Par là, Proust avance une quasi-théorie : le facteur majeur d’un événement historique n’est pas « la volonté des rois », le déroulement d’un événement peut s’expliquer par « la psychologie de l’individu médiocre 894  » (on peut penser à la théorie de Proust sur la guerre qu’il faut interpréter comme une bataille entre individus). À travers la lecture des œuvres de Tarde, il observe que la loi de l’imitation détermine le déroulement d’un événement historique, mais qu’elle ne détermine pas sa vérité même. Ce que l’on peut comprendre de l’événement, c’est le mécanisme de sa genèse, non pas sa vérité, alors que l’on croit en général arriver à la dévoiler. Anne Henry affirme, en citant une phrase des Lois de l’imitation du sociologue : « S’il n’y a pas de loi en histoire, il y a une “régularité fondamentale du monde social”  895  ». C’est dans cette perspective que Proust s’intéresse aux réactions des individus vis-à-vis d’un événement et qu’il observe une corrélation entre le déroulement d’un événement et « la psychologie de l’individu médiocre ». Anne Henry conclut :

‘« […] l’individu explique le social — principe qui s’assortit d’un anti-historicisme à tous les niveaux ; caractère foncièrement inintéressant du politique, par l’impossibilité de lui assigner une signification ; absence d’une théorie de l’État entraînant des jugements de valeur sur l’événement ; négation de la croyance à un progrès dans le sens de la justice ou son contraire […] 896  ».’

Selon la critique, c’est Tarde qui « débarrasse définitivement Proust des pièges du vérisme 897  » sur le plan historique, c’est-à-dire, de l’historicisme fondé sur le positivisme.

Néanmoins, Robert Kahn s’oppose à Anne Henry qui fait entendre par là que Proust n’a pas le sens de l’histoire : « En réalité, Anne Henry se trompe de terrain. Il est clair que ce qui intéresse Proust au plus haut point, et il sait alors de quoi il parle, ce sont les modifications que l’événement historique fait subir au langage. » Robert Kahn s’attache ici aux paroles de Saint-Loup et de Charlus pendant la Grande Guerre : loin d’être germanophobes — l’un par son intellectualisme nourri par la culture allemande, l’autre par son dédain nourri par sa parenté avec des maisons germaniques — ils critiquent la vulgarisation du vocabulaire (poilu, etc.) ou le discours chauviniste dans les articles de Norpois et de Brichot. Et Robert Kahn reconnaît des remarques identiques dans une lettre écrite par Proust 898 . Cette observation nous fait réfléchir, car il nous semble que le romancier est sensible à la presse. La lettre citée par le critique porte en effet sur la presse : « Quel repos déjà de lire ces pages où il n’y a ni “Boche”, ni “leur Kultur”, ni “pleurer comme un gosse”, ni “sœurette”, ni tout le reste.  899  » Ainsi, en se déguisant en Charlus et en Saint-Loup, Proust critique longuement le langage journalistique et nationaliste pendant la guerre. Il y est sensible d’autant plus que l’art allemand et la philosophie allemande sont attaqués par les journaux.

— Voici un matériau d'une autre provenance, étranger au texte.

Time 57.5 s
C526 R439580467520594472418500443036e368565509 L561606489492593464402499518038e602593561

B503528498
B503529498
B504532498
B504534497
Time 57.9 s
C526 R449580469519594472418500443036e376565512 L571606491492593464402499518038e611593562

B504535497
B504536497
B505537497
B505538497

Déjà lors de l’Affaire, il observe le rôle de la presse. En effet, « la psychologie de l’individu médiocre » n’est pas sans rapport avec le journalisme. Par cette expression, Proust désigne la mentalité qui est une conséquence du développement de l’information et montre comment l’opinion publique se forme. Le texte suivant porte sur l’orientation germanophobe de l’opinion publique durant l’affaire d’Agadir :

‘« [Le patron du café] avait l’habitude de comparer toujours ce qu’il entendait ou lisait à un certain texte déjà connu et sentait s’éveiller son admiration s’il ne voyait pas de différence. Cet état d’esprit n’est pas négligeable car, appliqué aux conversations politiques, à la lecture des journaux, il forme l’opinion publique, et par là rend possibles les plus grands événements. […] Les historiens, s’ils n’ont pas eu tort de renoncer à expliquer les actes des peuples par la volonté des rois, doivent la remplacer par la psychologie de l’individu, de l’individu médiocre.  900  »’

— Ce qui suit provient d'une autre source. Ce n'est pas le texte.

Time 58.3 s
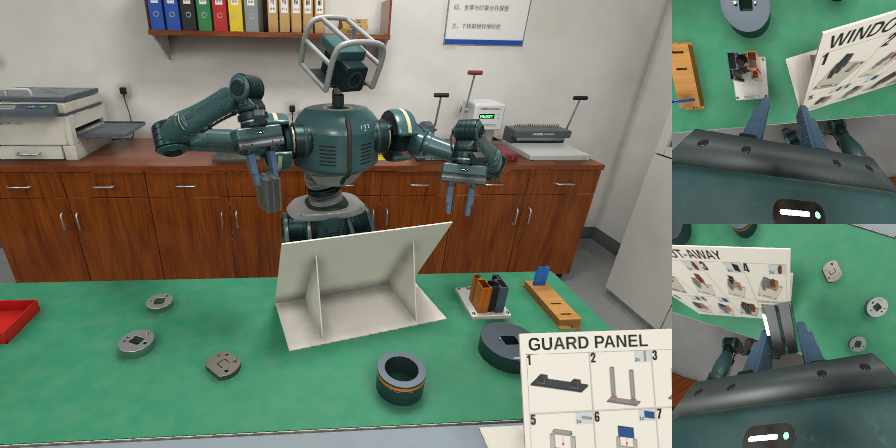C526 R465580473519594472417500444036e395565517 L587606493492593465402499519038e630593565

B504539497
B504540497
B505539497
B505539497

Que la source de l’information soit la conversation ou le journal, le patron du café y croit facilement. Est-il le seul ? Non, si seulement peu d’hommes avaient été comme lui, l’opinion publique ne se serait pas formée par cet « état d’esprit » avec lequel on imite les autres. Le phénomène se retrouve évidemment en Allemagne :

‘« Beaucoup de patrons de café allemands admirant seulement leur consommateur ou leur journal, quand ils disaient que la France, l’Angleterre et la Russie “cherchaient” l’Allemagne, ont rendu possible, au moment d’Agadir, une guerre qui d’ailleurs n’a pas éclaté.  901  »’

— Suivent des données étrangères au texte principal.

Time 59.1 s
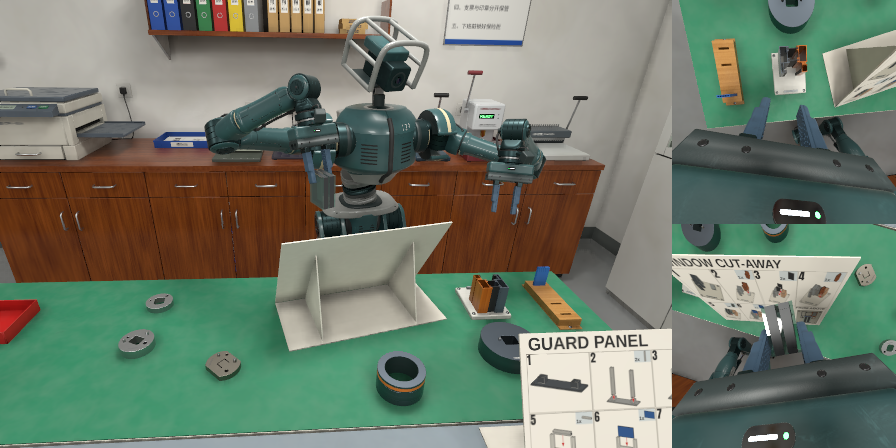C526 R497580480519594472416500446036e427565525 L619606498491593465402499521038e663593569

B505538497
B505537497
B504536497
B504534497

C’est-à-dire qu’il est aisé d’influencer les gens tant ils sont naïfs ou manquent de temps pour réfléchir. Joseph Reinach, que Proust a rencontré dans le salon de Mme Straus durant l’Affaire, est décrit dans le roman comme un grand manipulateur :

‘« M. Reinach manœuvrait par le sentiment des gens qui ne l’avaient jamais vu, alors que pour lui l’affaire Dreyfus se posait seulement devant sa raison comme un théorème irréfutable et qu’il “démontra en effet”, par la plus étonnante réussite de politique rationnelle […] qu’on ait jamais vue. En deux ans il remplaça un ministère Billot par un ministère Clemenceau, changera de fond en comble l’opinion politique, tira de sa prison Picquart pour le mettre, ingrat, au Ministère de la Guerre.  902  »’

Joseph Reinach croit en la scientificité de l’histoire. Pourtant, si scientifiquement qu’il croie « démontrer » la vérité, il n’en manœuvre pas moins les gens par son raisonnement. Il est d’ailleurs intéressant de noter que, pendant la guerre, Joseph Reinach rédige, pour Le Figaro, sous le pseudonyme de « Le Polybe », des articles dont Proust s’inspire pour créer ceux de Brichot et de Norpois 903 . De toute façon, le narrateur ne pense pas que Reinach raisonne scientifiquement mais que sa raison est influencée par son origine juive. Lui aussi est « manœuvré par son ascendance ». Il conclut :

‘« Quand les systèmes philosophiques qui contiennent le plus de vérité sont dictés à leurs auteurs, en dernière analyse, par une raison de sentiment, comment supposer que, dans une simple affaire politique comme l’affaire Dreyfus, des raisons de ce genre ne puissent, à l’insu du raisonneur, gouverner sa raison 904  ? »’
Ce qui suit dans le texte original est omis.